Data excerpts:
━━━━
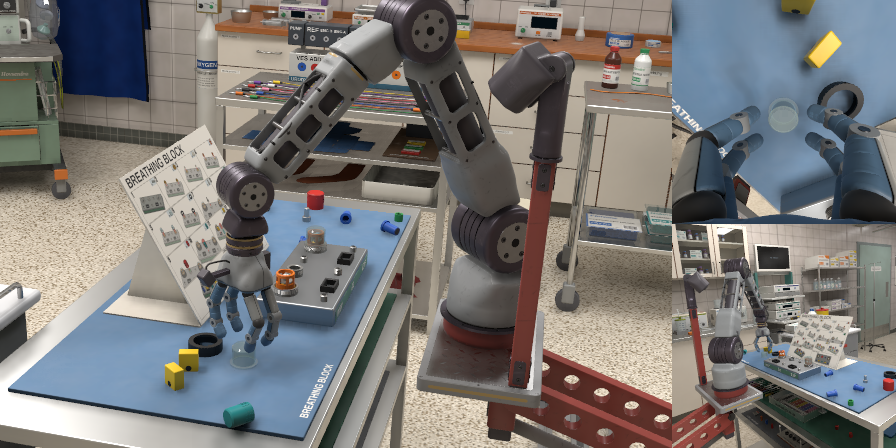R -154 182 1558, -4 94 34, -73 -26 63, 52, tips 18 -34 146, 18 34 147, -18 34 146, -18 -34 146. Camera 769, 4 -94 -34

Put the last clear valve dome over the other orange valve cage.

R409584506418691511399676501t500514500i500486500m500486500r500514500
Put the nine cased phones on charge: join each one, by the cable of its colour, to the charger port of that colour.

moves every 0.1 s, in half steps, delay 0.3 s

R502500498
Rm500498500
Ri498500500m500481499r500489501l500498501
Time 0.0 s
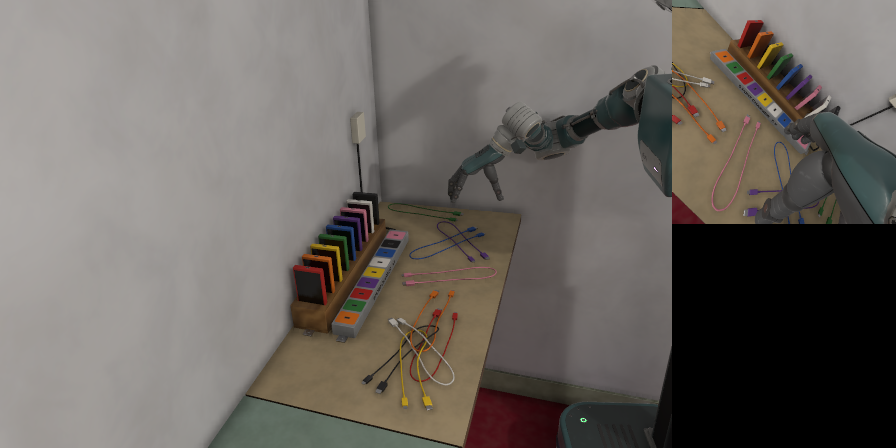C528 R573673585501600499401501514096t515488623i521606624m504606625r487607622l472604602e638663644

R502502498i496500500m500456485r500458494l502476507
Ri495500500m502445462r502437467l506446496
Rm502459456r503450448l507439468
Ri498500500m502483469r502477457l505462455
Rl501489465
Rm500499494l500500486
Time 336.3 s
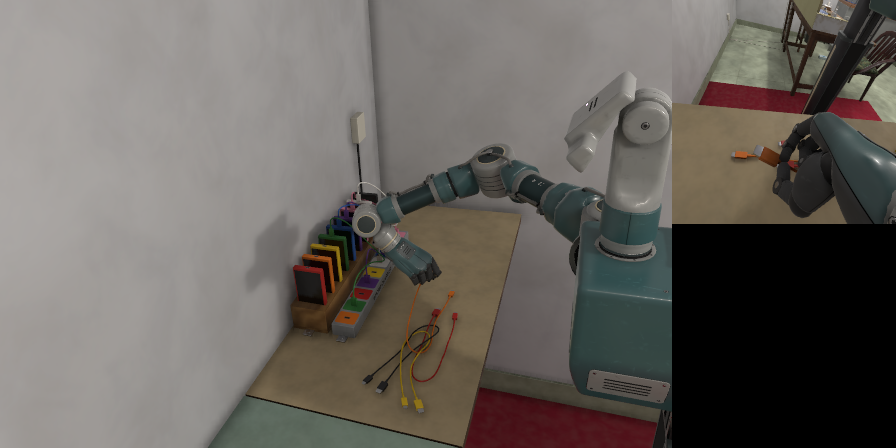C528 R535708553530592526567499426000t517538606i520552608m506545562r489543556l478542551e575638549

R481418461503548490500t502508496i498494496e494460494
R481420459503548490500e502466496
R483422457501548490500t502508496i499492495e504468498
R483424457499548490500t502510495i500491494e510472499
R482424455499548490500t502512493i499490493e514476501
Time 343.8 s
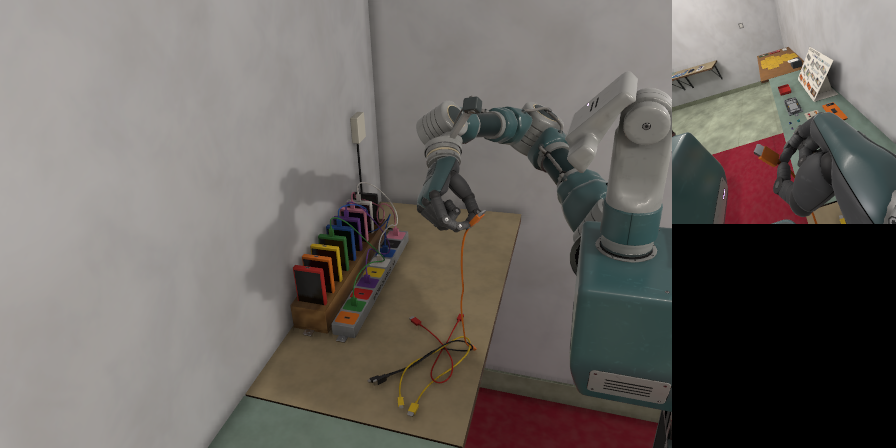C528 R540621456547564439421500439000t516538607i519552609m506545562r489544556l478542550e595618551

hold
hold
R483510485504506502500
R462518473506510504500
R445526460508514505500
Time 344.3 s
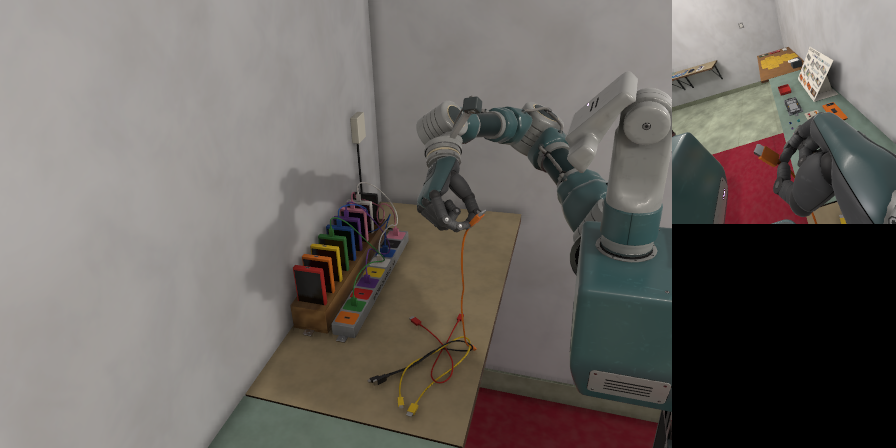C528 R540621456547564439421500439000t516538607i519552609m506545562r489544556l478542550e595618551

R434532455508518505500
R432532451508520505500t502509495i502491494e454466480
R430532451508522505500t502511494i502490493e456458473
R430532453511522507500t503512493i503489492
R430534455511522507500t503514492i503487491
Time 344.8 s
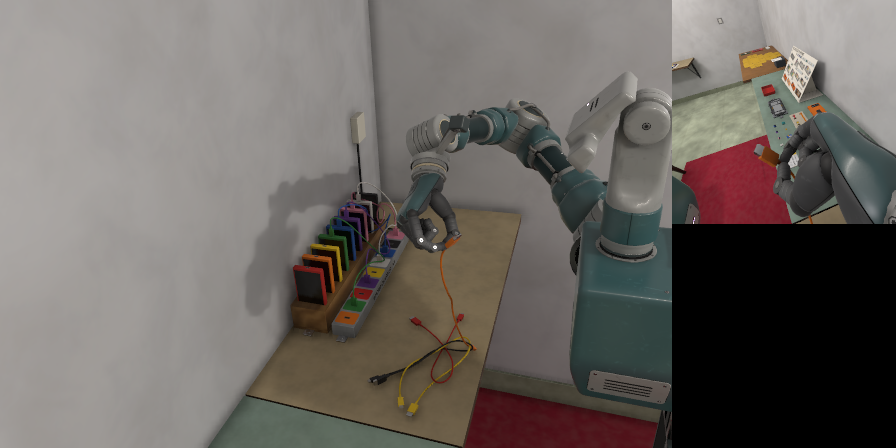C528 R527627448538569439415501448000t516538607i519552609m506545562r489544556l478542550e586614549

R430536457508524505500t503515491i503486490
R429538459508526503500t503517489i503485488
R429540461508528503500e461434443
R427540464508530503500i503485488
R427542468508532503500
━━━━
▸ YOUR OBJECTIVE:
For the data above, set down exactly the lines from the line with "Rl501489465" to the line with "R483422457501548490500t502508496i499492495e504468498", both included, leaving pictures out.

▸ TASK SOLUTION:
Rl501489465
Rm500499494l500500486
Time 336.3 s
C528 R535708553530592526567499426000t517538606i520552608m506545562r489543556l478542551e575638549

R481418461503548490500t502508496i498494496e494460494
R481420459503548490500e502466496
R483422457501548490500t502508496i499492495e504468498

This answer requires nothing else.